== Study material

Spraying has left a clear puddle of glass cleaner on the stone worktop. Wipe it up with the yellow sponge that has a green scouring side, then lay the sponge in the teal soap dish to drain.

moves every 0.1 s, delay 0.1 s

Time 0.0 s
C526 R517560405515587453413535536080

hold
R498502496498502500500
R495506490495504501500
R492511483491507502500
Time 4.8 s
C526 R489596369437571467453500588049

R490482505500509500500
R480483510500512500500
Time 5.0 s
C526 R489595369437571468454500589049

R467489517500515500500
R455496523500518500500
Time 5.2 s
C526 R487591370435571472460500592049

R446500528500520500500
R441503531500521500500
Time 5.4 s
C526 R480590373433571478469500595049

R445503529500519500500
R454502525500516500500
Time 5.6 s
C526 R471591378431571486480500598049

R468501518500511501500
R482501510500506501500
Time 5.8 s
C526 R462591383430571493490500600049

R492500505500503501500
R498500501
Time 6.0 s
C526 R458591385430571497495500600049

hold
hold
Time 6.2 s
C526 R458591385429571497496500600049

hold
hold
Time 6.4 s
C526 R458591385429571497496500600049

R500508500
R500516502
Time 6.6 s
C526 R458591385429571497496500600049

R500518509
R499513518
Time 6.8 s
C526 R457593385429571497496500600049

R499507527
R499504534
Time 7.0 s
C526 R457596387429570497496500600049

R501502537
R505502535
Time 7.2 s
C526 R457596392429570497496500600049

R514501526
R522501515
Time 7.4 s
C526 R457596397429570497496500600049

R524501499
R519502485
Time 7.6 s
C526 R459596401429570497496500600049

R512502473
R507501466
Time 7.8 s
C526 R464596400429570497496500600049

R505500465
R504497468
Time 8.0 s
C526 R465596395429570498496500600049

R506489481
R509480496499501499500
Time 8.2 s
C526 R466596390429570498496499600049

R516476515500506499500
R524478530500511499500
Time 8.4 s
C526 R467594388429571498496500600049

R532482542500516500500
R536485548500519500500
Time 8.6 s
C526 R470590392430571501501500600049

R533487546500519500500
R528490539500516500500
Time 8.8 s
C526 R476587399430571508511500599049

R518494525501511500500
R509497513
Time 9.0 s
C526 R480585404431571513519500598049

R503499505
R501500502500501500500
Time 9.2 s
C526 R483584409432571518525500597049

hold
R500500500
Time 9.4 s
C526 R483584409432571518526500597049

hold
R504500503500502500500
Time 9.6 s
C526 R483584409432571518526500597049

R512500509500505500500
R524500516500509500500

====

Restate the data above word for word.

Spraying has left a clear puddle of glass cleaner on the stone worktop. Wipe it up with the yellow sponge that has a green scouring side, then lay the sponge in the teal soap dish to drain.

moves every 0.1 s, delay 0.1 s

Time 0.0 s
C526 R517560405515587453413535536080

hold
R498502496498502500500
R495506490495504501500
R492511483491507502500
Time 4.8 s
C526 R489596369437571467453500588049

R490482505500509500500
R480483510500512500500
Time 5.0 s
C526 R489595369437571468454500589049

R467489517500515500500
R455496523500518500500
Time 5.2 s
C526 R487591370435571472460500592049

R446500528500520500500
R441503531500521500500
Time 5.4 s
C526 R480590373433571478469500595049

R445503529500519500500
R454502525500516500500
Time 5.6 s
C526 R471591378431571486480500598049

R468501518500511501500
R482501510500506501500
Time 5.8 s
C526 R462591383430571493490500600049

R492500505500503501500
R498500501
Time 6.0 s
C526 R458591385430571497495500600049

hold
hold
Time 6.2 s
C526 R458591385429571497496500600049

hold
hold
Time 6.4 s
C526 R458591385429571497496500600049

R500508500
R500516502
Time 6.6 s
C526 R458591385429571497496500600049

R500518509
R499513518
Time 6.8 s
C526 R457593385429571497496500600049

R499507527
R499504534
Time 7.0 s
C526 R457596387429570497496500600049

R501502537
R505502535
Time 7.2 s
C526 R457596392429570497496500600049

R514501526
R522501515
Time 7.4 s
C526 R457596397429570497496500600049

R524501499
R519502485
Time 7.6 s
C526 R459596401429570497496500600049

R512502473
R507501466
Time 7.8 s
C526 R464596400429570497496500600049

R505500465
R504497468
Time 8.0 s
C526 R465596395429570498496500600049

R506489481
R509480496499501499500
Time 8.2 s
C526 R466596390429570498496499600049

R516476515500506499500
R524478530500511499500
Time 8.4 s
C526 R467594388429571498496500600049

R532482542500516500500
R536485548500519500500
Time 8.6 s
C526 R470590392430571501501500600049

R533487546500519500500
R528490539500516500500
Time 8.8 s
C526 R476587399430571508511500599049

R518494525501511500500
R509497513
Time 9.0 s
C526 R480585404431571513519500598049

R503499505
R501500502500501500500
Time 9.2 s
C526 R483584409432571518525500597049

hold
R500500500
Time 9.4 s
C526 R483584409432571518526500597049

hold
R504500503500502500500
Time 9.6 s
C526 R483584409432571518526500597049

R512500509500505500500
R524500516500509500500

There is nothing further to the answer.